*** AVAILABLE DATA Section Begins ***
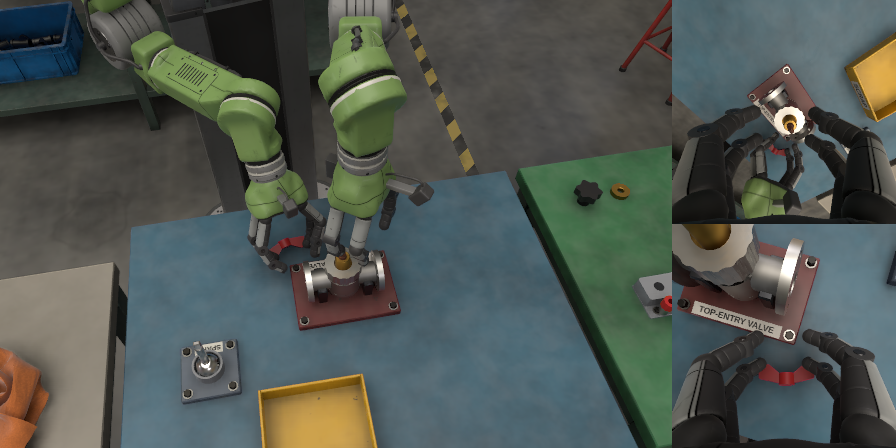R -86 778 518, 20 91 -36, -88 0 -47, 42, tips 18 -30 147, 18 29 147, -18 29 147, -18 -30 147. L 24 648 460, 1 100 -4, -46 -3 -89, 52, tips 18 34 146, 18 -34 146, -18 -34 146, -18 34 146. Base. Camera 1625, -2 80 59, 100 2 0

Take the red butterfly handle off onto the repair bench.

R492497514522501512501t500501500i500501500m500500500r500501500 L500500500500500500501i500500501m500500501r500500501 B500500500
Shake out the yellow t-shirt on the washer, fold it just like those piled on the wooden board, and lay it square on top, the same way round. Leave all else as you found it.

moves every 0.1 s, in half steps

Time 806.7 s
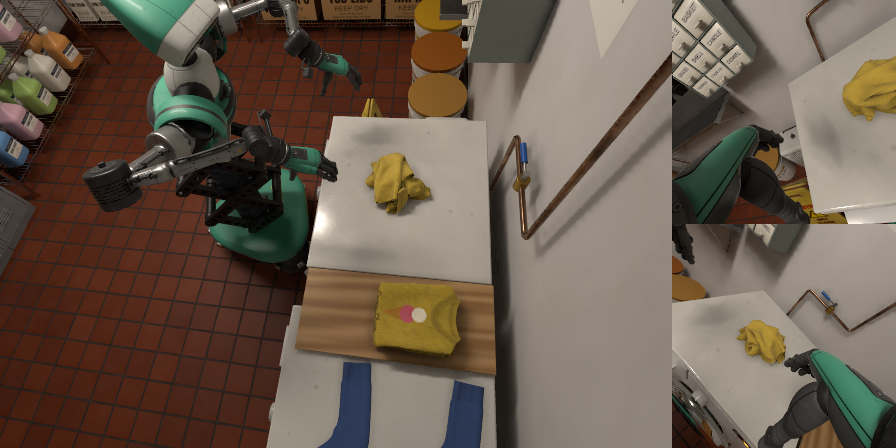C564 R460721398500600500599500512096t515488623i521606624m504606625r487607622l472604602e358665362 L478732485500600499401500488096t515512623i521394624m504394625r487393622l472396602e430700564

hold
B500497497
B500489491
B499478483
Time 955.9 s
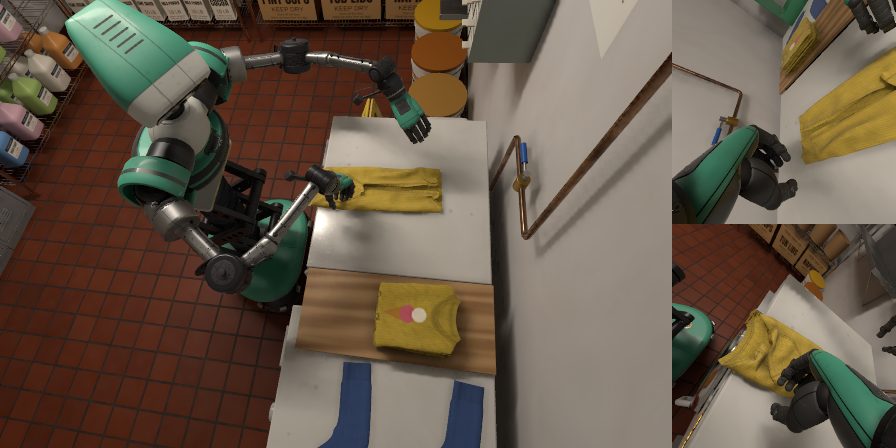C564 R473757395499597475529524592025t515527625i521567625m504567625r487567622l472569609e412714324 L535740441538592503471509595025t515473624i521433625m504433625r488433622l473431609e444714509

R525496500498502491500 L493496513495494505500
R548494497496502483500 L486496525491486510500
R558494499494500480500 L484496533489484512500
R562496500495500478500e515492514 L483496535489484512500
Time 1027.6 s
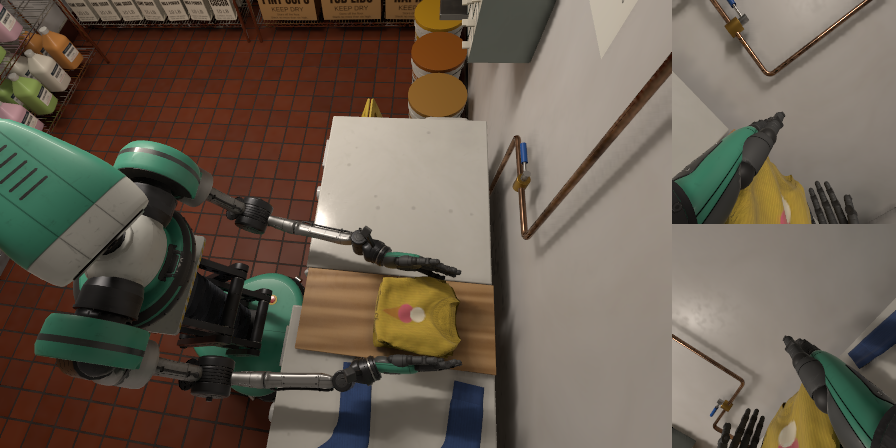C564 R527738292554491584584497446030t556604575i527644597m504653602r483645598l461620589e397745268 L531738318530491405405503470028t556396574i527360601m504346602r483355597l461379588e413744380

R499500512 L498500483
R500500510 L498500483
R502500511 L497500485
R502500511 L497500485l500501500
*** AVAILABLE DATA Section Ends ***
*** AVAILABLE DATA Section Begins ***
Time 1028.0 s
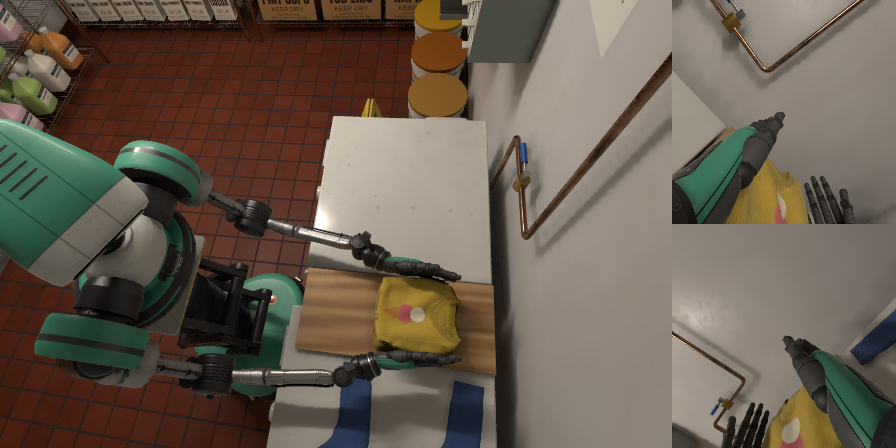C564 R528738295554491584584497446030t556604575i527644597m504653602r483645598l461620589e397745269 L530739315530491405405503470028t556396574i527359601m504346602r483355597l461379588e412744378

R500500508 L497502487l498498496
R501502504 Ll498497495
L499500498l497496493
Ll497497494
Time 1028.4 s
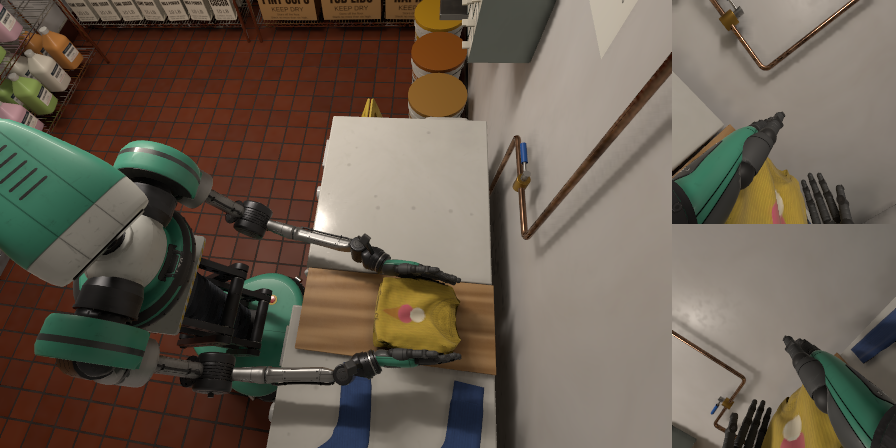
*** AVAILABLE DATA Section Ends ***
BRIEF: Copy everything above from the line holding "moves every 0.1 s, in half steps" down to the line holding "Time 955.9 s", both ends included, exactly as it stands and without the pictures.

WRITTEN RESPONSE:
moves every 0.1 s, in half steps

Time 806.7 s
C564 R460721398500600500599500512096t515488623i521606624m504606625r487607622l472604602e358665362 L478732485500600499401500488096t515512623i521394624m504394625r487393622l472396602e430700564

hold
B500497497
B500489491
B499478483
Time 955.9 s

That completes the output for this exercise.